Pubdate:2012-11-07 09:42 Source:lijing Click:

The oil map is being redrawn and China's emergence as a global product exporter is a big part of it, said Antoine Halff, head of the IEA oil market unit and the editor of the Medium-Term Oil Market Report. 'There has always been a risk for refiners to overshoot or undershoot in their expansion plans. It looks like China might now be at risk of overshooting. The result could be more motorists in more parts of the world filling up with gasoline made in China.'


China's growth in oil demand is showing signs of slowing down, the International Energy Agency says in a recent report, raising questions about how the country will use the significant expansion of domestic refinery capacity under way.


Medium-Term Oil Market Report 2012 reduces the IEA estimate of Chinese demand growth prospects for 2012-2017 to 2.1 million barrels a day (mb/d). That reduces the forecast for 2016 by a full 1 mb/d from what was expected two years ago. In contrast, the IEA estimates that China will increase its refining capacity by as much as 2.9 mb/d over the next five years. China's economic growth, the primary variable for Chinese oil demand forecasts, is difficult to predict. But assuming that the IEA is correct in its more conservative reconsideration of the economy, that suggests that China might end up with excess refining capacity. That surplus could position it to expand its footprint as a global player in refined products.
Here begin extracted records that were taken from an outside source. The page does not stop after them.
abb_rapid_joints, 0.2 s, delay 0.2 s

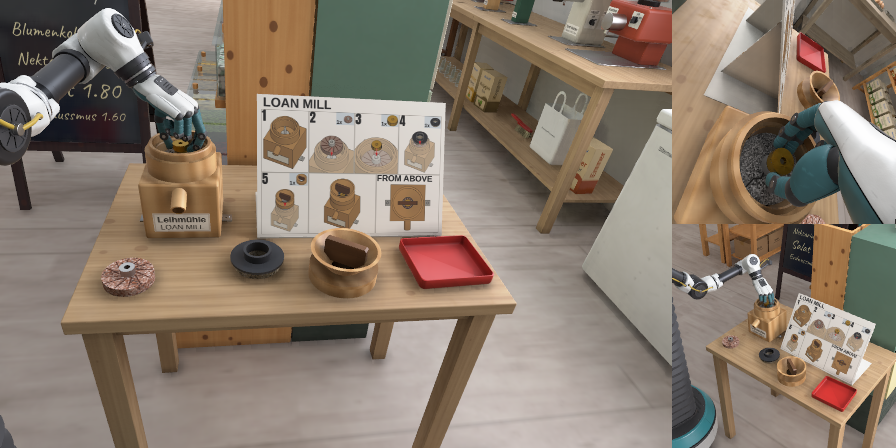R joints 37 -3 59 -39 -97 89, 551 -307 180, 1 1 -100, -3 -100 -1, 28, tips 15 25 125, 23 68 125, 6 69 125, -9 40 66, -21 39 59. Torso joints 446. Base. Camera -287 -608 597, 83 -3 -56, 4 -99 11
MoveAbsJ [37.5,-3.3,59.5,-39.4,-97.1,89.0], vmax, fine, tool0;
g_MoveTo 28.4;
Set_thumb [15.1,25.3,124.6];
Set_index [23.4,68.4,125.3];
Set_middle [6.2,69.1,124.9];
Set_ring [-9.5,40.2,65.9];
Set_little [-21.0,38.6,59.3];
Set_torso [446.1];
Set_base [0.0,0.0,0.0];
And the IEA's forecast of Chinese refining capacity expansion is even more conservative than its demand forecast. PetroChina, as well as many other market analysts, say they expect even more capacity growth than the IEA projection, with the national oil company having forecast earlier this year that Chinese distillation capacity would rise by about a third to reach 15 mb/d by 2015.


Significant expansion could position China to become not only a regional exporter, but a global one as well. In 2011, the country averaged less than 50 000 barrels a day (50 kb/d) of net exports of gasoline and similar products, while not producing more than it needed to meet domestic demand for middle distillates like kerosene or diesel. But the country averaged net imports of 250 kb/d of fuel oil.


If China imported crude oil for refining at the expense of other, less competitive, regions, it could in theory produce a surplus of 1.2 mb/d of products as of 2017. Potentially building up to that, the government recently granted the first foreign-financed project permission to buy and sell oil products for export. The planned Tianjin Refinery, a joint project by Rosneft of Russia and CNPC of China, is also expected to supply the domestic market.


Chinese firms are already increasing their use and ownership of independent storage facilities in Europe and the Caribbean as well as elsewhere in Asia.